Amended and Restated Management Change of Control, Severance, and Noncompetition Plan

EX-10.61 10 ex1061401kamendment.htm EX-10.61 Document

Exhibit 10.61
SEVENTH AMENDMENT
TO THE
TRUIST FINANCIAL CORPORATION 401(K) SAVINGS PLAN
(August 1, 2020 Restatement)

WHEREAS, the Truist Financial Corporation 401(k) Savings Plan (the “Plan”), formerly named the BB&T Corporation 401(k) Savings Plan, was originally adopted effective as of July 1, 1982;
WHEREAS, the Plan was most recently restated effective as of August 1, 2020;
WHEREAS, under Section 9.3 of the Plan, an officer who is an Executive Manager of Trust Financial Corporation (the “Company”) has the authority to amend the Plan to, among other things, provide for the merger of another plan into the Plan, and make any other amendment if the financial impact on the Company of such amendment is below the Sarbanes Oxley materiality threshold as determined by the Company’s Chief Financial Officer (or officer with similar authority);
WHEREAS, the Company wishes to amend the Plan to reflect certain design changes; and to reflect the merger of the BenefitsMall 401(k) Plan into the Plan;
WHEREAS, the amended provisions herein that have a retroactive effective date are adopted in accordance with Revenue Procedure 2021-30, section 4.05(2); and
WHEREAS, it has been determined that the financial impact on the Company of this amendment is below the Sarbanes Oxley materiality threshold.
NOW, THEREFORE, the Plan is hereby amended in the respects hereinafter set forth, effective January 1, 2024 unless otherwise provided below:
1.    Section 1.12 of the Plan shall be amended by deleting the last paragraph of Section 1.12 in its entirety and replacing it with the following:
        The annual compensation of each employee taken into account for any plan year
beginning after December 31, 2001, shall not exceed $200,000, as adjusted for cost-of-living increases in accordance with Section 401(a)(17)(B) of the Code.
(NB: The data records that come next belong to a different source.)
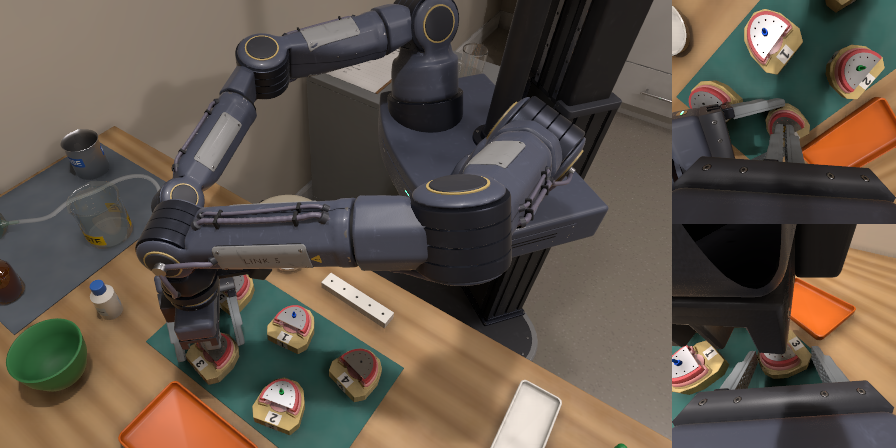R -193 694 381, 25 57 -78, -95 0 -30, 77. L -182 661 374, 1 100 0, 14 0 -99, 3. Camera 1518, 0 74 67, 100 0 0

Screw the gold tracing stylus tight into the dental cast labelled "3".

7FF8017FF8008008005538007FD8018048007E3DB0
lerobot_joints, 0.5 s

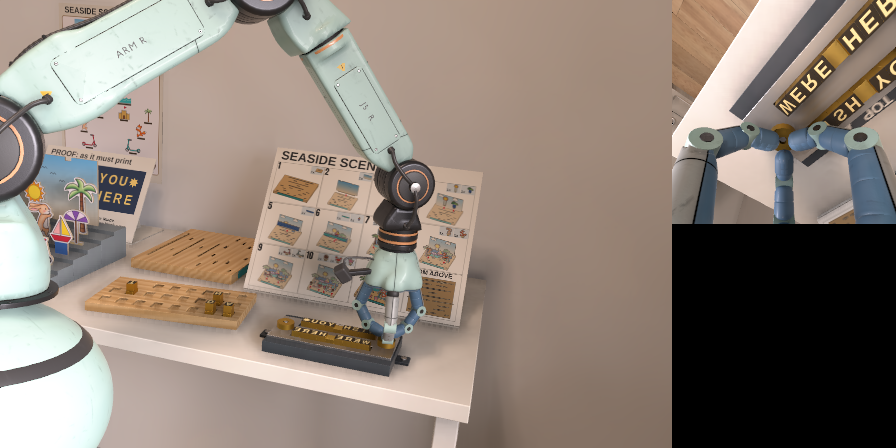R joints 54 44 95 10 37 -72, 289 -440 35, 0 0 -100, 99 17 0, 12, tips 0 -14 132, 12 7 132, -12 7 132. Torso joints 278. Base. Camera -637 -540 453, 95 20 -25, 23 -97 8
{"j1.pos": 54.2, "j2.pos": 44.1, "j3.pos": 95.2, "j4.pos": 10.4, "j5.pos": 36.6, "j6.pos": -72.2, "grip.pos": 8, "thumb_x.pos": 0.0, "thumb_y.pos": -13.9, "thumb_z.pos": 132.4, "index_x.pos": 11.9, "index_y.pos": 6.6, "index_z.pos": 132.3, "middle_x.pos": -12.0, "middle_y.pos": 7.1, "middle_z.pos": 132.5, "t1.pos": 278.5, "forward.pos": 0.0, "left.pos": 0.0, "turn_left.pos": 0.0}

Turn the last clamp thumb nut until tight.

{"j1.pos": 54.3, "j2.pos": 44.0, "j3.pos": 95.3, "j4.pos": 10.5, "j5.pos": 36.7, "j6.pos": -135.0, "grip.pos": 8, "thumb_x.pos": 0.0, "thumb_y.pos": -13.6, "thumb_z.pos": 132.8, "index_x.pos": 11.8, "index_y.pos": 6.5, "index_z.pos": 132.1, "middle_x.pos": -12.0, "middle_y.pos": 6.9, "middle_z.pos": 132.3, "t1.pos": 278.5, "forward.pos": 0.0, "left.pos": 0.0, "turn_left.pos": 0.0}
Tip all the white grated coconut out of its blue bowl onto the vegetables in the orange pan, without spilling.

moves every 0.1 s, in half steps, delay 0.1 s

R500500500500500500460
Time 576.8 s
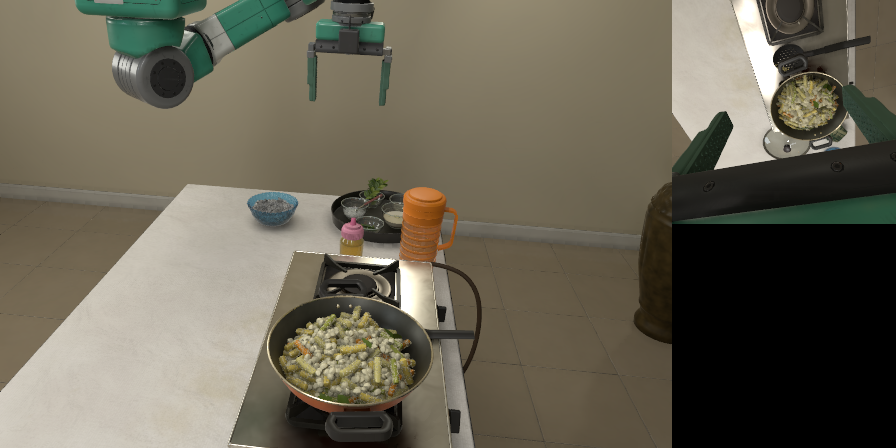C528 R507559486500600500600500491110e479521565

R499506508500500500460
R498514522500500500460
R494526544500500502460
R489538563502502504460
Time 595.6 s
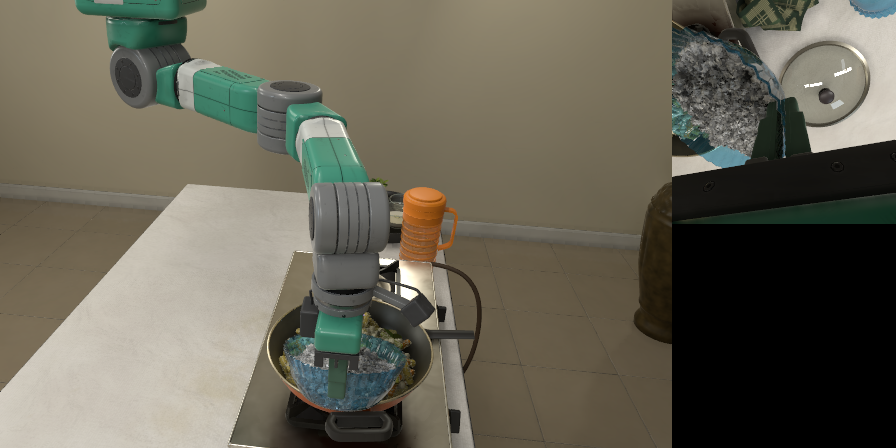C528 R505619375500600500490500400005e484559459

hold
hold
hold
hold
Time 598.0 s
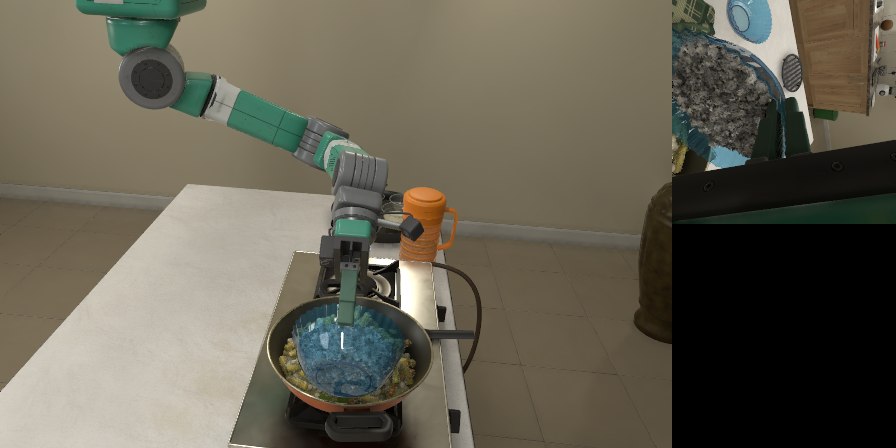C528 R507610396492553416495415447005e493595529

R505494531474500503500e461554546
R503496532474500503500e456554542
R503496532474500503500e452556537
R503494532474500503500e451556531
Annual compensation means compensation during the plan year or such other consecutive 12-month period over which compensation is otherwise determined under the plan (the “determination period”). The cost-of-living adjustment in effect for a calendar year applies to annual compensation for the determination period that begins with or within such calendar year.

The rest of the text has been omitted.